The 30 Most Influential NCAA MBB Teams of SLAM’s 30 Years: 2018 Villanova

To celebrate SLAM’s 30th anniversary, we’re spotlighting the 30 most influential men’s college teams from our past 30 years. Stats, records and chips aren’t the main factor here, it’s all about their contribution to the game’s cultural fabric.

For the next 30 days—Monday through Friday— we’ll be unveiling the full list here. We’ve also got an exclusive retro collegiate collection, out now, that pays homage to each squad’s threads. Shop here.


The Villanova Wildcats entered the 2017-18 season as that team. They’d just won the National Championship the season prior in historic fashion when then-senior forward Kris Jenkins hit a buzzer-beater shot against UNC that left the entire college basketball world shook. It was, and still is, one of the greatest moments in the history of college hoops. It set the precedence for what would come next. 

So, how exactly did Jay Wright’s squad run it back? One of the brilliant minds in the game knew exactly how to coach a hungry, fundamentally-sound squad that included Jalen Brunson, Mikal Bridges, Donte DiVincenzo, Eric Paschall and Phil Booth. Brunson is the type of player that, since childhood, has credited his success to his work ethic, and while at ‘Nova, he’d put together a list of goals, individual and team-oriented, that he wanted to accomplish and tape it in his dorm room. That included:

Graduating in the summer of 2018. 

Making the All-American, Big East and Big Five Academic teams. 

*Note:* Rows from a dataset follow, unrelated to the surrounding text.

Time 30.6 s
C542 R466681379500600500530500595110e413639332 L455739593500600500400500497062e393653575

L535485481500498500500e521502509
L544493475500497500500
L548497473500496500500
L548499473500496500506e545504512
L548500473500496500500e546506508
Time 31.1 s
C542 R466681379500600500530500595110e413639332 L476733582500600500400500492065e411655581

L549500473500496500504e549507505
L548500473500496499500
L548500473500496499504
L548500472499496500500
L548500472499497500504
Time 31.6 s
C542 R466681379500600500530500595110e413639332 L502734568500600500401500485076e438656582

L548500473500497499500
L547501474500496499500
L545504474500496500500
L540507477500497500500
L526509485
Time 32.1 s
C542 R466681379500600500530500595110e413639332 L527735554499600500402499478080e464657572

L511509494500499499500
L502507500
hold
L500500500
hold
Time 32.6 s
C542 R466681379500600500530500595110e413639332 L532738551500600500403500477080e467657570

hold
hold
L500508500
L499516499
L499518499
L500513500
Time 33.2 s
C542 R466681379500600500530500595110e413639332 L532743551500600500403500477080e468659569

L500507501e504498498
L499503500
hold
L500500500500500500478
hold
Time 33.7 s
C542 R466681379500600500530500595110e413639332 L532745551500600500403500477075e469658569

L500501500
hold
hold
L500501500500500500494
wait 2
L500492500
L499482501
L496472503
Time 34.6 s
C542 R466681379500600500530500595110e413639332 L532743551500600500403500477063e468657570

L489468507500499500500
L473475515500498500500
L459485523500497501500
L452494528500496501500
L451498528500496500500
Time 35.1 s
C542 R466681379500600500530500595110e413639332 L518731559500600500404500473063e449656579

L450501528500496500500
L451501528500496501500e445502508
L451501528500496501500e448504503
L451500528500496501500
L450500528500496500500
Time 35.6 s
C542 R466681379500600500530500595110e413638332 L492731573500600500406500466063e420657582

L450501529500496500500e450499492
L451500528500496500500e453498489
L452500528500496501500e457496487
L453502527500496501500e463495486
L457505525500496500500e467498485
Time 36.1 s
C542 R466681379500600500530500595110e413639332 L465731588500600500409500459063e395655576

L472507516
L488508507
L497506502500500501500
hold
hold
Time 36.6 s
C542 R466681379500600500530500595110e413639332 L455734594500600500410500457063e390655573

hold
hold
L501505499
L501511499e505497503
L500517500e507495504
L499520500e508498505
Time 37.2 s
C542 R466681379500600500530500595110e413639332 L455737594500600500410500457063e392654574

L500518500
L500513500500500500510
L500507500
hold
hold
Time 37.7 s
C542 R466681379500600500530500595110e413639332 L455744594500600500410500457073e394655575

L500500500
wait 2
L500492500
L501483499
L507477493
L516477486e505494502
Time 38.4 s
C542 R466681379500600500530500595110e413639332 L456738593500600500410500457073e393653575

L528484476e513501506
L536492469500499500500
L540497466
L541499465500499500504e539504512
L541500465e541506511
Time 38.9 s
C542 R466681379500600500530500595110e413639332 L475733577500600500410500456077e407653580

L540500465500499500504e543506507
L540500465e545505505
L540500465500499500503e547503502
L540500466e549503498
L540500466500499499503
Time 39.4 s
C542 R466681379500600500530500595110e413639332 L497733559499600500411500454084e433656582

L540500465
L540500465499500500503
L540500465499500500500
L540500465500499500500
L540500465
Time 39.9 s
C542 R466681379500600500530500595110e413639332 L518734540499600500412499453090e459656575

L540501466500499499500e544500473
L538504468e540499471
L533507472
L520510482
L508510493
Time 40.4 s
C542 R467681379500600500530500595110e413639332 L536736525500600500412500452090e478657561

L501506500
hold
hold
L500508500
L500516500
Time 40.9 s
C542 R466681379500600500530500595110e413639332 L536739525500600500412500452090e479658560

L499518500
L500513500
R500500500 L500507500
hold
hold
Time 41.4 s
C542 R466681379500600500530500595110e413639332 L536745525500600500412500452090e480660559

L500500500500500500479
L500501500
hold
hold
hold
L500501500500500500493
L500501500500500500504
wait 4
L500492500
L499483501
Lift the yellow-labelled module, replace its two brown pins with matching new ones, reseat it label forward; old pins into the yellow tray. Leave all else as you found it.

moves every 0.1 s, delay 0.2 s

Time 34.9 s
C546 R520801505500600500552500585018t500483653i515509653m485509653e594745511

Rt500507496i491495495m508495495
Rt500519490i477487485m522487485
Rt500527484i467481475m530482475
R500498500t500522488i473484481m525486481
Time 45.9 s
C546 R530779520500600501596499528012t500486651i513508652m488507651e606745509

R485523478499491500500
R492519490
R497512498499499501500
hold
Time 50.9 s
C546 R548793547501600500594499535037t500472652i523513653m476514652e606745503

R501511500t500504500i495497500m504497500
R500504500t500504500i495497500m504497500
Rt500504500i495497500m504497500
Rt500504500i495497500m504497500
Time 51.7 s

2018 First-Team All American, All-Big East, All-Big Five.

Conference regular season and tournament champions. 

Winning an NCAA National Championship.

While there’s many, many factors to a team’s success, Brunson’s mental approach to the game, instilled in him by his father, Rick, and then backed by Wright, set the precedent for what he and his squad would achieve. Manifestation is real, and so were the Wildcats: with Brunson’s court vision, Bridges’ defensive prowess, and DiVincenzo’s scoring outbursts, ‘Nova waltzed through the regular season, finishing 14–4 in Big East play.

“I was a version of myself, I guess I technically didn’t know I had,” Brunson told SLAM in 2022 while reflecting on the 2018 season. “I always knew I was good, playing the post, but we really used it as a weapon.” 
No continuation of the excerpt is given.